Several HPC systems support specifying job requirements to ensure proper execution and optimal performance. Additionally, since HPC clusters are typically heterogeneous in nature [3], it is crucial to meet job requirements to ensure deterministic performance. To incorporate these requirements of real-world applications, we make the following assumptions in this paper:

- The job queue always contains a batch of jobs such that they can consume all available GPUs on the system.
- The memory required by each job is pinned during application initialization to achieve higher transfer rates using DMA and cannot be resized until the job completes.
- All jobs specify unique memory requirements and the memory footprint remains constant throughout the execution [16].
- All jobs are memory bound and each job performs continuous reads/writes to/from the data residing on the main memory and CXL memory tiers.
- The CXL device has a large enough capacity to support the memory requirements of active and scheduled jobs.

### 3.4 Schedule Aware Data Allocation Approach

We propose a memory placement approach that leverages the tiered memory and the optimal memory source to maximize the data transfer rate and reduces the total execution time.

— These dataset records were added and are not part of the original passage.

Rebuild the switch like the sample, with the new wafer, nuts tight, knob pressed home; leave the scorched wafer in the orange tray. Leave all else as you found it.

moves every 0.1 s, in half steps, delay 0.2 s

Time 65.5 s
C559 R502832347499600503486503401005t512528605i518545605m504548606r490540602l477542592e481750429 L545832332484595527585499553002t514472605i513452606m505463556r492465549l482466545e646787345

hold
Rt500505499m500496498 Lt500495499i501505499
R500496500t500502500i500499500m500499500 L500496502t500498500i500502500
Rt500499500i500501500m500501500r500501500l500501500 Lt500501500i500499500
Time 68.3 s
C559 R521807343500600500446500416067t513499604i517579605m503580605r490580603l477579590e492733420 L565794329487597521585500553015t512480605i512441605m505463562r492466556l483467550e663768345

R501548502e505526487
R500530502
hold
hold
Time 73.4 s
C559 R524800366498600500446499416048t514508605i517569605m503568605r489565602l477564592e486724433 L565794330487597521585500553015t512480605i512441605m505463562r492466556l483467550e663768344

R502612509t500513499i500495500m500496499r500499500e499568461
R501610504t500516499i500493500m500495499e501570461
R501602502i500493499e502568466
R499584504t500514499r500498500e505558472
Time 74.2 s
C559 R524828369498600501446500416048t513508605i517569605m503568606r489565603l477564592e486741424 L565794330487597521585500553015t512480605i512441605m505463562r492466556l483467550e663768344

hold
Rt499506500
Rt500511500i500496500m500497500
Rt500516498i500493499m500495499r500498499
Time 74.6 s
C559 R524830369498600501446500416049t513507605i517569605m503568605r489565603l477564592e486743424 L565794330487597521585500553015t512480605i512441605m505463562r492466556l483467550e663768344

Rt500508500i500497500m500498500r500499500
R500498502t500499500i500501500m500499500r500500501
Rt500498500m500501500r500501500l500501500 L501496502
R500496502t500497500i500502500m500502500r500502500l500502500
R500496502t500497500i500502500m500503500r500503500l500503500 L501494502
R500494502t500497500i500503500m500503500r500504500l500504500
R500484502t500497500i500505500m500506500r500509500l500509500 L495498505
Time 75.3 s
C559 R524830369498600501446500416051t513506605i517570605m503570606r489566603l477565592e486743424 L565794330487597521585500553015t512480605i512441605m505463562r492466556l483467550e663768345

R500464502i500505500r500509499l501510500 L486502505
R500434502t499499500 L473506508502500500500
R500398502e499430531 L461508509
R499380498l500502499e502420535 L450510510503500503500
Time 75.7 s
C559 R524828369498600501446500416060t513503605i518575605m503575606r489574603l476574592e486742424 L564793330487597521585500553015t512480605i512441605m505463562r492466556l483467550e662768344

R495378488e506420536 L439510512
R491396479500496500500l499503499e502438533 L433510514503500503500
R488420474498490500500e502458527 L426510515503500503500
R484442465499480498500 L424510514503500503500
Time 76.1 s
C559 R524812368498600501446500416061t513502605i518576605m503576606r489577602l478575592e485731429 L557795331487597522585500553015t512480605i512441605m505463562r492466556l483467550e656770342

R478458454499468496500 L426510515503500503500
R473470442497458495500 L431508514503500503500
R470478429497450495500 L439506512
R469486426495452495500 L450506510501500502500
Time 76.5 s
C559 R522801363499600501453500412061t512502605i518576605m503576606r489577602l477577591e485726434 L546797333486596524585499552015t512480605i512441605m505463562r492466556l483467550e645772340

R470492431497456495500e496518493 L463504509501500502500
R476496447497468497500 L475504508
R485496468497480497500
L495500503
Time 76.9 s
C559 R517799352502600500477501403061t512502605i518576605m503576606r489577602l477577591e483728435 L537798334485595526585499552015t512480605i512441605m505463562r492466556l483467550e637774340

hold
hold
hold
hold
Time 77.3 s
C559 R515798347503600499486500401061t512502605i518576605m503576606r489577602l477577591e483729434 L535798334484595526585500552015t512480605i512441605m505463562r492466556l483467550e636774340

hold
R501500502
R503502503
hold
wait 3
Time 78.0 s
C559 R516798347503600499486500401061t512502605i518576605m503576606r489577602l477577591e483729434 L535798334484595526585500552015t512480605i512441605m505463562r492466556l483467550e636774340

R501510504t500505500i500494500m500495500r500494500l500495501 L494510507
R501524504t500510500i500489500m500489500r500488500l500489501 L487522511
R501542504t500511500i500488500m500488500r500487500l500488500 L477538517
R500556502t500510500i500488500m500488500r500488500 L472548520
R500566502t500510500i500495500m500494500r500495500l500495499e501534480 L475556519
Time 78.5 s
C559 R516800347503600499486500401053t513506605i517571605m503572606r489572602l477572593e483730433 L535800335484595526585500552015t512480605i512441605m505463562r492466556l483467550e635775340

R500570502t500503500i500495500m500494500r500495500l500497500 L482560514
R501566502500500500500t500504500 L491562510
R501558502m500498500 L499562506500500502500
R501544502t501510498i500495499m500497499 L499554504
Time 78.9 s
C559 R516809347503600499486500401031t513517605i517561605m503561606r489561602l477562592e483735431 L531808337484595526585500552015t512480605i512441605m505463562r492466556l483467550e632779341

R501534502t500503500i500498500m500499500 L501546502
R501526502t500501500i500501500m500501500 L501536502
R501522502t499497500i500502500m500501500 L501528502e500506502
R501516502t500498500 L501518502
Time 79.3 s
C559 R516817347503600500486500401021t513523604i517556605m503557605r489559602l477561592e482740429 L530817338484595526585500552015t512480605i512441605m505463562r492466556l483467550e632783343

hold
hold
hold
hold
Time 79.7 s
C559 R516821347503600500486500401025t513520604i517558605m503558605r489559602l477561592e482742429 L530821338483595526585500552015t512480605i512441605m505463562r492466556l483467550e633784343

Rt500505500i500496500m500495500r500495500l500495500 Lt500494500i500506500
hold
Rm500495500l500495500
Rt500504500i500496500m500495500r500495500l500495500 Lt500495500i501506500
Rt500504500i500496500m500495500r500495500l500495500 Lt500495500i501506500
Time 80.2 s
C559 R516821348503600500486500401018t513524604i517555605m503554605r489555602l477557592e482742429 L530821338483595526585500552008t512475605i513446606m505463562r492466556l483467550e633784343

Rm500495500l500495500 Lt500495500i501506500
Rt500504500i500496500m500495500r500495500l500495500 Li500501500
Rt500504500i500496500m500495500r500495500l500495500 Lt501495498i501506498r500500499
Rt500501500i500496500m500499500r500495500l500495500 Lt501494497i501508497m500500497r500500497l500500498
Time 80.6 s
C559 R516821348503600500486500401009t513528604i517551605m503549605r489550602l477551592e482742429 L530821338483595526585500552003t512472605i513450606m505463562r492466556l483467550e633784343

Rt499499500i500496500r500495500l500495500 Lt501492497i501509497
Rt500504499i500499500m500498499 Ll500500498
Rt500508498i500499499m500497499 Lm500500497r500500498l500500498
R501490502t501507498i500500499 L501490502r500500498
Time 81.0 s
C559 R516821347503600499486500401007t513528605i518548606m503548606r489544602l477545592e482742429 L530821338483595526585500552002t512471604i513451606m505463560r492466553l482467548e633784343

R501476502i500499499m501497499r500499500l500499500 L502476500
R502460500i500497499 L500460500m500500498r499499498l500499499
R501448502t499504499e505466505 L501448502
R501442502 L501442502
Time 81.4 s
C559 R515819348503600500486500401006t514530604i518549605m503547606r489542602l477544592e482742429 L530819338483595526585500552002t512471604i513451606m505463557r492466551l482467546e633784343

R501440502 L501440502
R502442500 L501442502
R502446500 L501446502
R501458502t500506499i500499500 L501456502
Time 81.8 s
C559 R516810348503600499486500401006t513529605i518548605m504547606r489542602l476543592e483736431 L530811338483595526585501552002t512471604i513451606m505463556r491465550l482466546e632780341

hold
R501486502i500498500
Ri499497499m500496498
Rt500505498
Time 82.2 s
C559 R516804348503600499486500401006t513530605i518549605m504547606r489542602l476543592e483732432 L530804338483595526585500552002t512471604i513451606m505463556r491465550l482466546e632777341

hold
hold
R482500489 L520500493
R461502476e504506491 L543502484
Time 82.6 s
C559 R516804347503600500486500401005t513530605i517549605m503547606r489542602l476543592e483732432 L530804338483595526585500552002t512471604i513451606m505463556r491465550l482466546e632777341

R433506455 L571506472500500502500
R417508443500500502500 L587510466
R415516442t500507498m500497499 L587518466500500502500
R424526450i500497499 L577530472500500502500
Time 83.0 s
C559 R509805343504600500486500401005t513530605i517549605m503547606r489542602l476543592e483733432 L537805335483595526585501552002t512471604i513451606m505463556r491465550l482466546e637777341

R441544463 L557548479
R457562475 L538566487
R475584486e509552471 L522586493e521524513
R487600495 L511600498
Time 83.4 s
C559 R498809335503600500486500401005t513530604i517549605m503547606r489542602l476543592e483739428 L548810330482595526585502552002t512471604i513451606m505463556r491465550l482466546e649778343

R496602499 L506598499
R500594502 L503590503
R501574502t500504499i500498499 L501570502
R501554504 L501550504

Our proposed approach is shown in Algorithm 1. We consider a series of batch jobs  $J$  enqueued on the scheduler ready for execution. The job configuration enlists the number of GPUs required and the total memory footprint which is either known in advance or can be estimated using predictors [12]. Additionally, the system-level statistics, such as the amount of available memory per tier and data movement bandwidth, are provided to the scheduler using resource monitoring tools, micro-benchmarks, and node specifications.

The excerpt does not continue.